I have always found some type of comfort in isolation. Maybe it’s because no one can bother me or that there is no judgment. I get to go wherever I want, eat whatever I want, and even listen to whatever music I want.
There have been a lot of times when I’d cancel plans with my friends, and instead, just stay home and watch Netflix. Maybe I like the isolation so much because in high school I didn’t have many friends to hang out with. I had friends in school but then when it came to hanging out outside of school, I didn’t really have anybody. Everyone already had their own friend groups and I always felt like the odd one out. So, I was alone a lot of the time.

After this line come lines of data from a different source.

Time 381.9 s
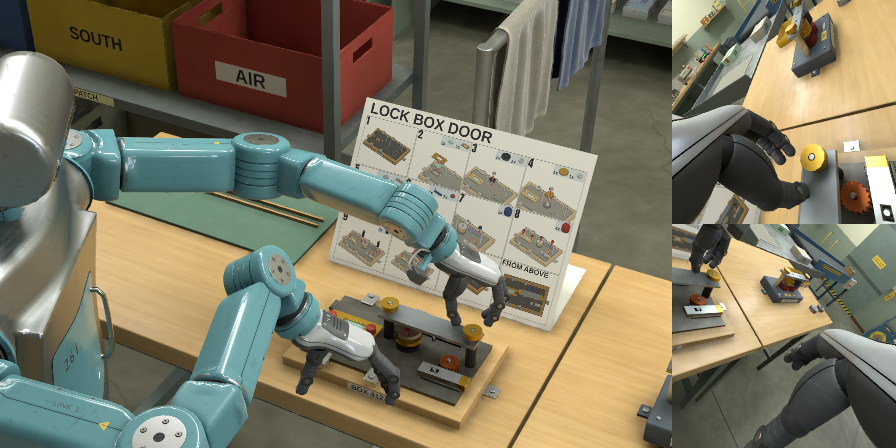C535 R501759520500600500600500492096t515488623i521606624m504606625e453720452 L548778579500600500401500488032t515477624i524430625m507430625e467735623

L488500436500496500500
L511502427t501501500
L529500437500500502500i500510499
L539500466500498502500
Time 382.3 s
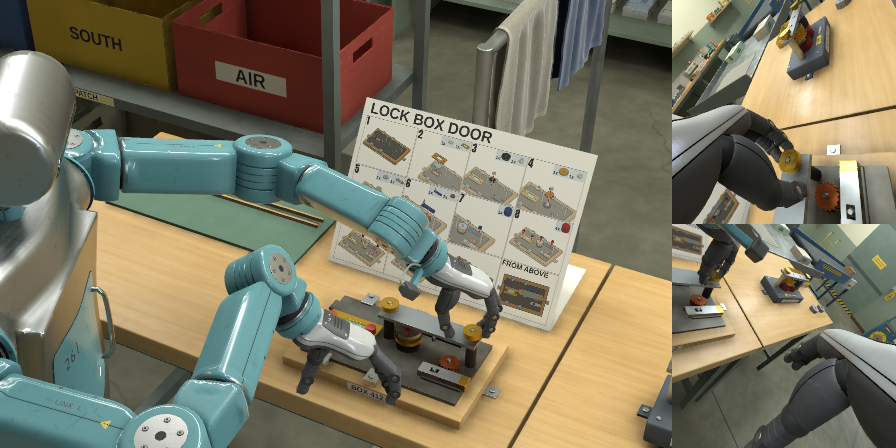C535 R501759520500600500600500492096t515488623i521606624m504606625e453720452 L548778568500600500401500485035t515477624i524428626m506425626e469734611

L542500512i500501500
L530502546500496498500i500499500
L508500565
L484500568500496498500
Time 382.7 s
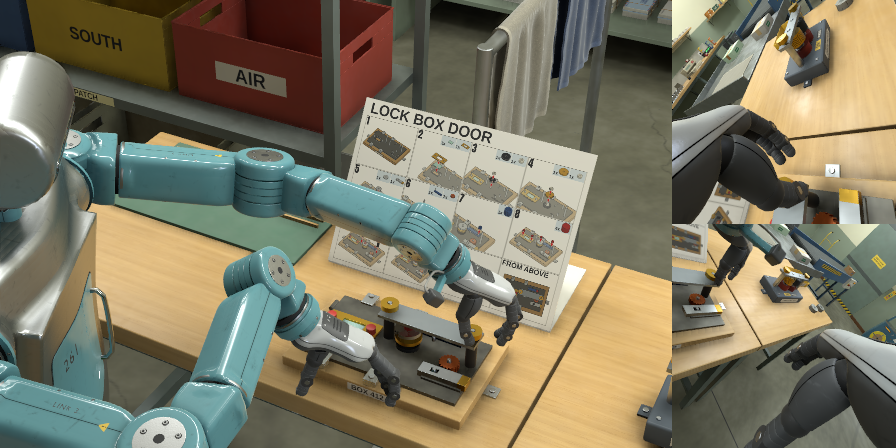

I would watch people’s Snapchat stories on Friday nights wishing that I was there.
As for my love life, it’s no big surprise, but I’ve never had a boyfriend, so I’ve never shared my personal space with anyone. I’ve never been so intimate with someone to share what’s on my mind. At this point in my life, I feel weird even holding hands with someone. It feels very unnatural to me.
I’ve always heard that it’s important to feel comfortable being alone sometimes, but I’m not too sure if I’ve passed that point. I would rather be by myself in my room than go out into the kitchen and talk to my mom or dad. Sometimes I get these mixed feelings of wanting to be alone but also wanting to talk to someone. Maybe I just don’t want to feel 100 percent alone.
It’s ironic that for someone that loves to be alone, my biggest fear is growing old by myself. I’ve always wanted to have a big family because growing up I missed out on that. I don’t really have any cousins my age – they were all younger than me. Also, the majority of my family is back in Guatemala where my parents are from. So, I kept to myself a lot. Although, not wanting to grow up and grow old alone is reasonable since not many people really want to end up alone. No one wants to wake up alone with no partner and no family at 50-years-old. Humans naturally crave social interaction.
My mind drives me crazy. Being alone makes my mind take off in every direction. I’m thinking about a million different things at once. Why this person hasn’t texted me back, school, work, the way people talk to me, what I’m going to eat later, etc. It’s literally never-ending, and a huge chunk of that time I wind up making myself sad. So then why do I love to be alone? Maybe I’ve just gotten too comfortable with it.
I do crave social interaction. I do want to spend more time with my friends because when I’m with them I don’t want it to end. The time that I spend with them, genuinely makes me happy. Sometimes I feel like my mind works backward. I don’t know, maybe I crave all this interaction now because I didn’t really grow up like that.
I danced ballet for about eight years and I made a total of like three friends back then. Everyone else was tightly-knit and I didn’t really fit into their friend groups. I also used to take piano lessons and the only people that were friendly to me were my instructors. I’m really shy though. Maybe that’s a part of the reason, but I’m so used to being the quiet one by now.
I do want to work on being more social but it’s hard. I love keeping to myself, but I’ve come to realize that life is a bit easier when you have someone to talk to.